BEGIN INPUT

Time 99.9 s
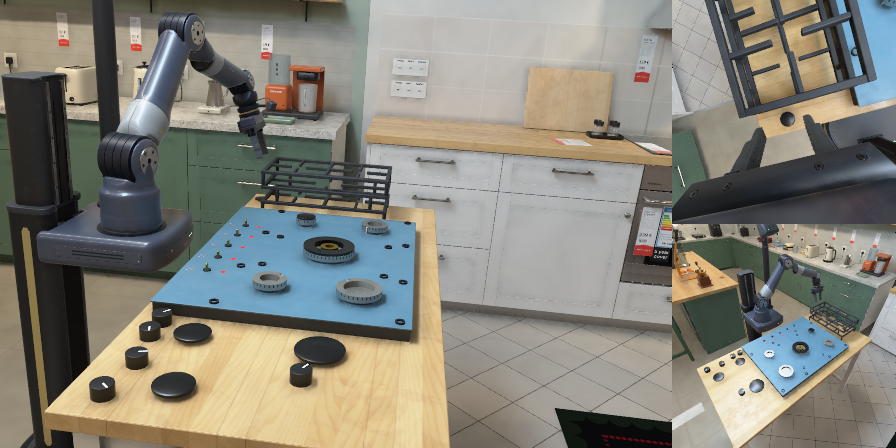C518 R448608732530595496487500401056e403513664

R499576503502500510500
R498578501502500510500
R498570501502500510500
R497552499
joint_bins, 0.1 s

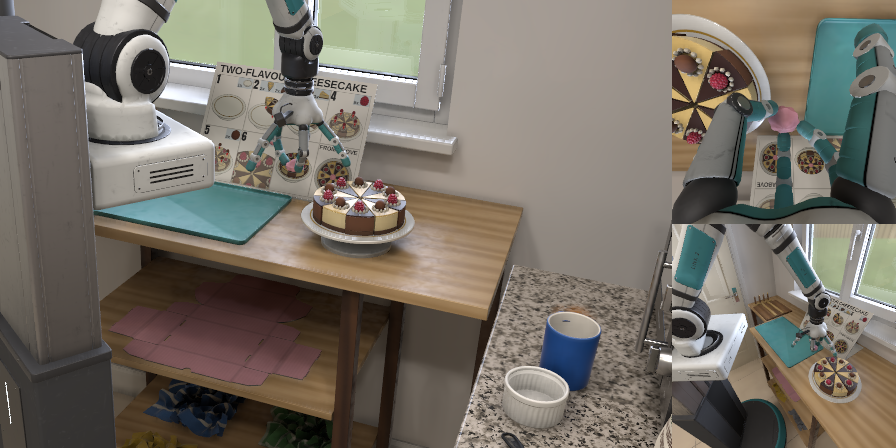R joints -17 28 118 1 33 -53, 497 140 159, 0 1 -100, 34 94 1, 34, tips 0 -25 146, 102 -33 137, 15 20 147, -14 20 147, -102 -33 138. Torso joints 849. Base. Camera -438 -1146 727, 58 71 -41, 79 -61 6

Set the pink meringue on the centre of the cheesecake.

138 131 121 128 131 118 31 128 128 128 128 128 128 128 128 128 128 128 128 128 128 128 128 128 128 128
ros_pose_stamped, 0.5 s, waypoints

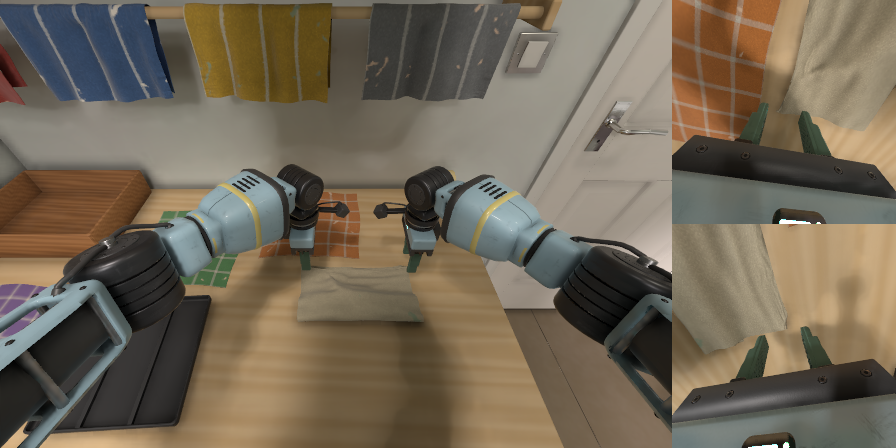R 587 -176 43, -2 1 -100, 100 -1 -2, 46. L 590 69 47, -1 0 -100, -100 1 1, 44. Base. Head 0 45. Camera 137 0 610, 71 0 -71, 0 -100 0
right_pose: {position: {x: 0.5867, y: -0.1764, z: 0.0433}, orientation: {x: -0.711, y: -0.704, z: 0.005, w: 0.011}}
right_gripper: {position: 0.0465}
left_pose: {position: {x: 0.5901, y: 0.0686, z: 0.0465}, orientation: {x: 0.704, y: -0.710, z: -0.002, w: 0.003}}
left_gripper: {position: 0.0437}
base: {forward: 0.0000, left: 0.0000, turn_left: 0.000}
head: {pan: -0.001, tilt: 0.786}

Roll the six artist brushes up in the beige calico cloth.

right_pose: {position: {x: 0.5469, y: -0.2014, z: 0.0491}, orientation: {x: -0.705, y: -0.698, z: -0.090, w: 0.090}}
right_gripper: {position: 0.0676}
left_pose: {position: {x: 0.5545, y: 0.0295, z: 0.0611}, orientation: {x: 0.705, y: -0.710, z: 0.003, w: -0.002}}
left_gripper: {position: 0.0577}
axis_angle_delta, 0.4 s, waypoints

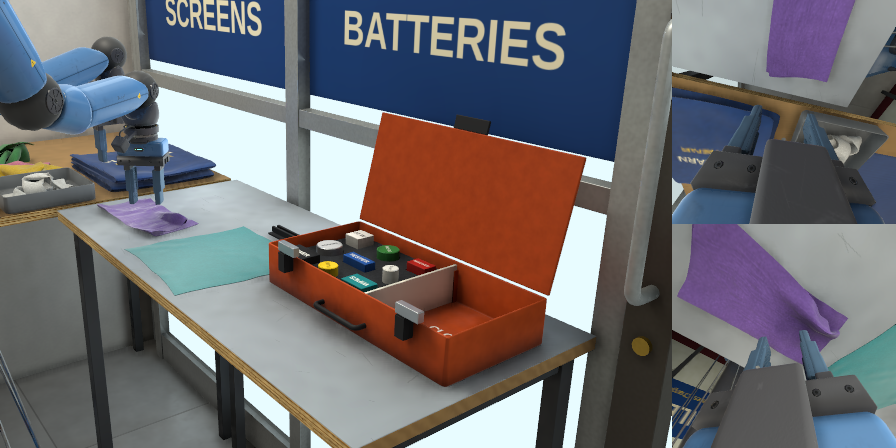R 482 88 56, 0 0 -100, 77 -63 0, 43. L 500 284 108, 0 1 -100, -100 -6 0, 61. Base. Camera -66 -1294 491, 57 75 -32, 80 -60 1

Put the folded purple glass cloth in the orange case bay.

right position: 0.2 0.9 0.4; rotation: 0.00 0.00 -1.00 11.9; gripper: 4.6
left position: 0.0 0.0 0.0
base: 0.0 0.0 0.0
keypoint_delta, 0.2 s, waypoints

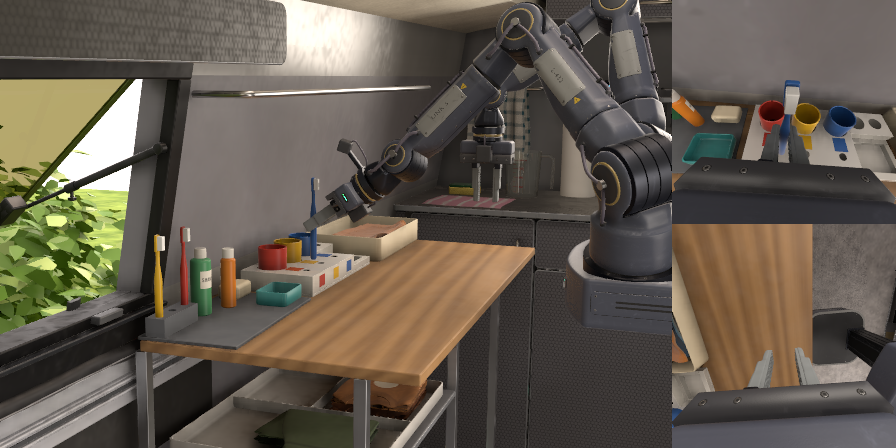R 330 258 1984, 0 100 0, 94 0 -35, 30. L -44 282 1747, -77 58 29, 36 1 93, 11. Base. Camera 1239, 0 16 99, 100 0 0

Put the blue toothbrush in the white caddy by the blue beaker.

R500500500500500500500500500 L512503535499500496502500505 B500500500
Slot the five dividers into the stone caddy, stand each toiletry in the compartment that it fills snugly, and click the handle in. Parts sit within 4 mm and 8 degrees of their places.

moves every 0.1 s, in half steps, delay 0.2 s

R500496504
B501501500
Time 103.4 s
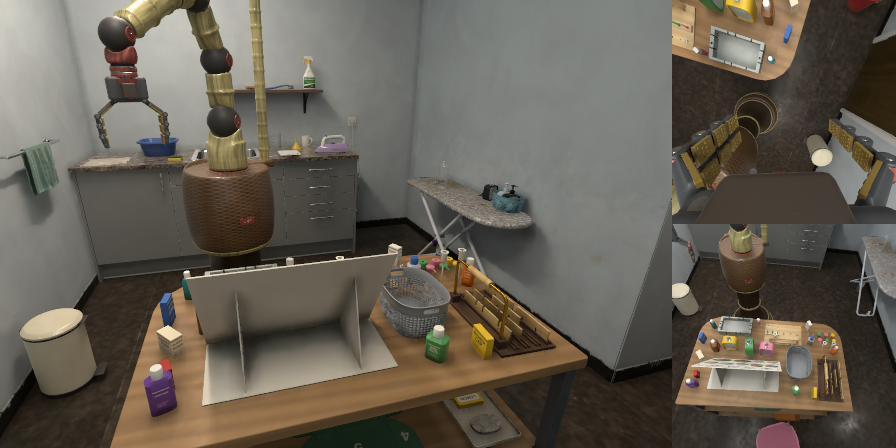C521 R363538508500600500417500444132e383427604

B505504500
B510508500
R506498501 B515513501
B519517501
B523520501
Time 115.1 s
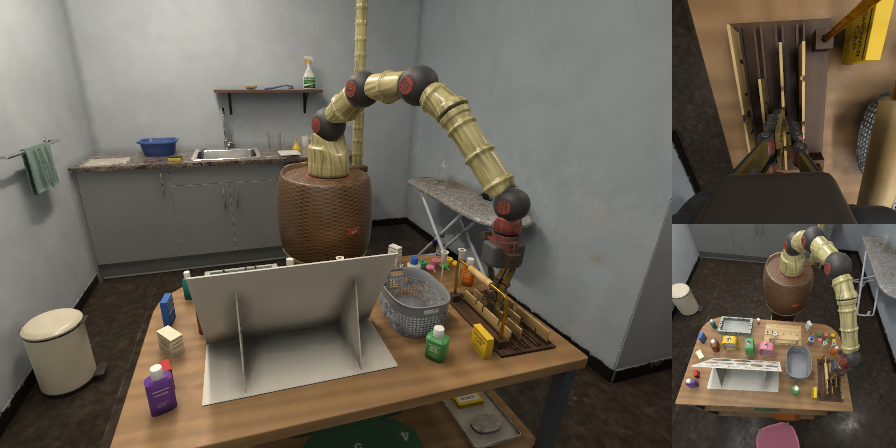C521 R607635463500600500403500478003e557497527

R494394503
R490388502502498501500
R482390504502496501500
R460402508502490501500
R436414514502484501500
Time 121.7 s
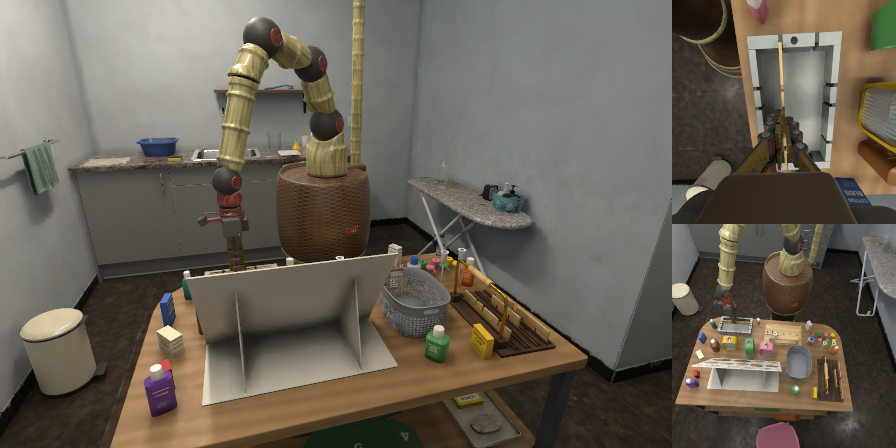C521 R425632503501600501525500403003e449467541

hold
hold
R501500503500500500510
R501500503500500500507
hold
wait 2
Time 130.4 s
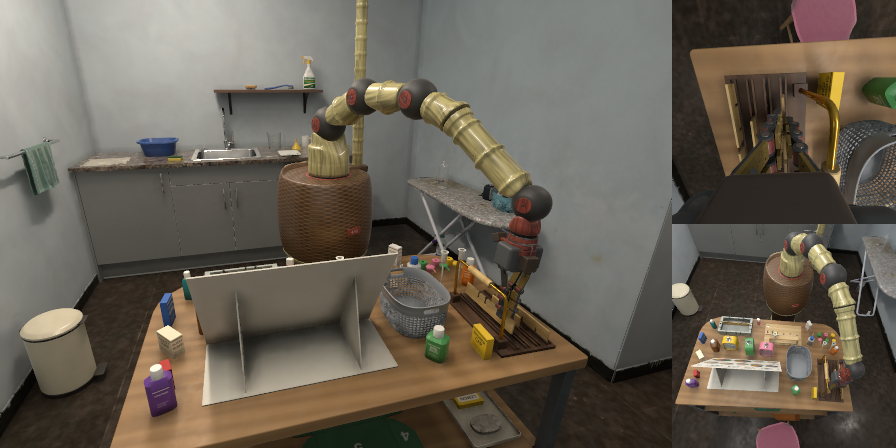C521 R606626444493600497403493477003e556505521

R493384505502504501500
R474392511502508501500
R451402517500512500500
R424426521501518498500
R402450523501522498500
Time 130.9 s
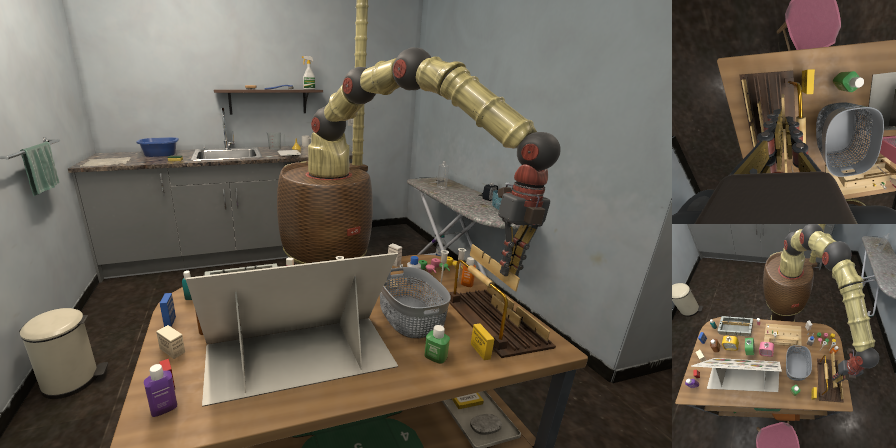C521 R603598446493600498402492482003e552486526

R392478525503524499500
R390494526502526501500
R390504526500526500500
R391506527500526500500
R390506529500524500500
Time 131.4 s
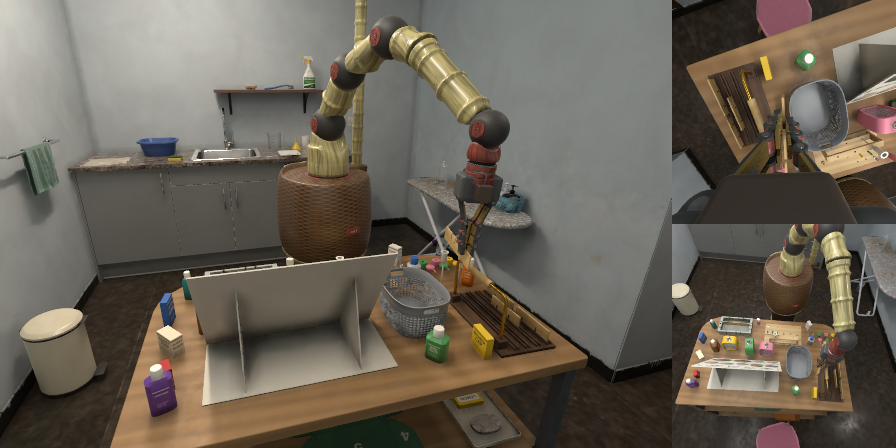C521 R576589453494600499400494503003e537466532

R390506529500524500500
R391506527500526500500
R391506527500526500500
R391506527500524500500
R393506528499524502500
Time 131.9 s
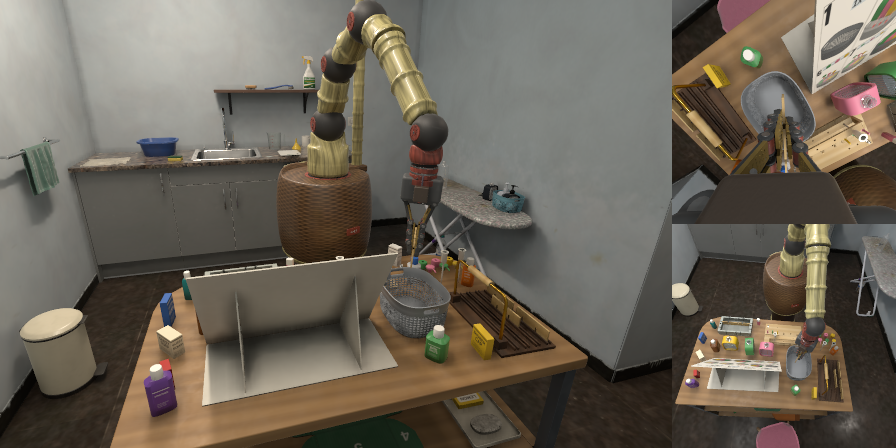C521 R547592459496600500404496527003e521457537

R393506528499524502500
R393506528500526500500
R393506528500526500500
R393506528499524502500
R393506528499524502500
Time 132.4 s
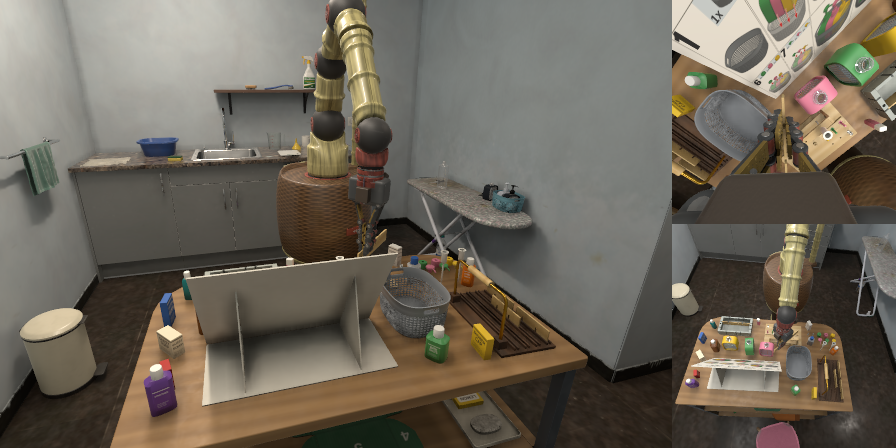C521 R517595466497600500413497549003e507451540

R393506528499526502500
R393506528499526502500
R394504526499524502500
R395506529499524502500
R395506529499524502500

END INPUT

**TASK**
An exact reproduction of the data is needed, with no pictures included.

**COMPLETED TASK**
Time 99.9 s
C518 R448608732530595496487500401056e403513664

R499576503502500510500
R498578501502500510500
R498570501502500510500
R497552499
joint_bins, 0.1 s

R joints -17 28 118 1 33 -53, 497 140 159, 0 1 -100, 34 94 1, 34, tips 0 -25 146, 102 -33 137, 15 20 147, -14 20 147, -102 -33 138. Torso joints 849. Base. Camera -438 -1146 727, 58 71 -41, 79 -61 6

Set the pink meringue on the centre of the cheesecake.

138 131 121 128 131 118 31 128 128 128 128 128 128 128 128 128 128 128 128 128 128 128 128 128 128 128
ros_pose_stamped, 0.5 s, waypoints

R 587 -176 43, -2 1 -100, 100 -1 -2, 46. L 590 69 47, -1 0 -100, -100 1 1, 44. Base. Head 0 45. Camera 137 0 610, 71 0 -71, 0 -100 0
right_pose: {position: {x: 0.5867, y: -0.1764, z: 0.0433}, orientation: {x: -0.711, y: -0.704, z: 0.005, w: 0.011}}
right_gripper: {position: 0.0465}
left_pose: {position: {x: 0.5901, y: 0.0686, z: 0.0465}, orientation: {x: 0.704, y: -0.710, z: -0.002, w: 0.003}}
left_gripper: {position: 0.0437}
base: {forward: 0.0000, left: 0.0000, turn_left: 0.000}
head: {pan: -0.001, tilt: 0.786}

Roll the six artist brushes up in the beige calico cloth.

right_pose: {position: {x: 0.5469, y: -0.2014, z: 0.0491}, orientation: {x: -0.705, y: -0.698, z: -0.090, w: 0.090}}
right_gripper: {position: 0.0676}
left_pose: {position: {x: 0.5545, y: 0.0295, z: 0.0611}, orientation: {x: 0.705, y: -0.710, z: 0.003, w: -0.002}}
left_gripper: {position: 0.0577}
axis_angle_delta, 0.4 s, waypoints

R 482 88 56, 0 0 -100, 77 -63 0, 43. L 500 284 108, 0 1 -100, -100 -6 0, 61. Base. Camera -66 -1294 491, 57 75 -32, 80 -60 1

Put the folded purple glass cloth in the orange case bay.

right position: 0.2 0.9 0.4; rotation: 0.00 0.00 -1.00 11.9; gripper: 4.6
left position: 0.0 0.0 0.0
base: 0.0 0.0 0.0
keypoint_delta, 0.2 s, waypoints

R 330 258 1984, 0 100 0, 94 0 -35, 30. L -44 282 1747, -77 58 29, 36 1 93, 11. Base. Camera 1239, 0 16 99, 100 0 0

Put the blue toothbrush in the white caddy by the blue beaker.

R500500500500500500500500500 L512503535499500496502500505 B500500500
Slot the five dividers into the stone caddy, stand each toiletry in the compartment that it fills snugly, and click the handle in. Parts sit within 4 mm and 8 degrees of their places.

moves every 0.1 s, in half steps, delay 0.2 s

R500496504
B501501500
Time 103.4 s
C521 R363538508500600500417500444132e383427604

B505504500
B510508500
R506498501 B515513501
B519517501
B523520501
Time 115.1 s
C521 R607635463500600500403500478003e557497527

R494394503
R490388502502498501500
R482390504502496501500
R460402508502490501500
R436414514502484501500
Time 121.7 s
C521 R425632503501600501525500403003e449467541

hold
hold
R501500503500500500510
R501500503500500500507
hold
wait 2
Time 130.4 s
C521 R606626444493600497403493477003e556505521

R493384505502504501500
R474392511502508501500
R451402517500512500500
R424426521501518498500
R402450523501522498500
Time 130.9 s
C521 R603598446493600498402492482003e552486526

R392478525503524499500
R390494526502526501500
R390504526500526500500
R391506527500526500500
R390506529500524500500
Time 131.4 s
C521 R576589453494600499400494503003e537466532

R390506529500524500500
R391506527500526500500
R391506527500526500500
R391506527500524500500
R393506528499524502500
Time 131.9 s
C521 R547592459496600500404496527003e521457537

R393506528499524502500
R393506528500526500500
R393506528500526500500
R393506528499524502500
R393506528499524502500
Time 132.4 s
C521 R517595466497600500413497549003e507451540

R393506528499526502500
R393506528499526502500
R394504526499524502500
R395506529499524502500
R395506529499524502500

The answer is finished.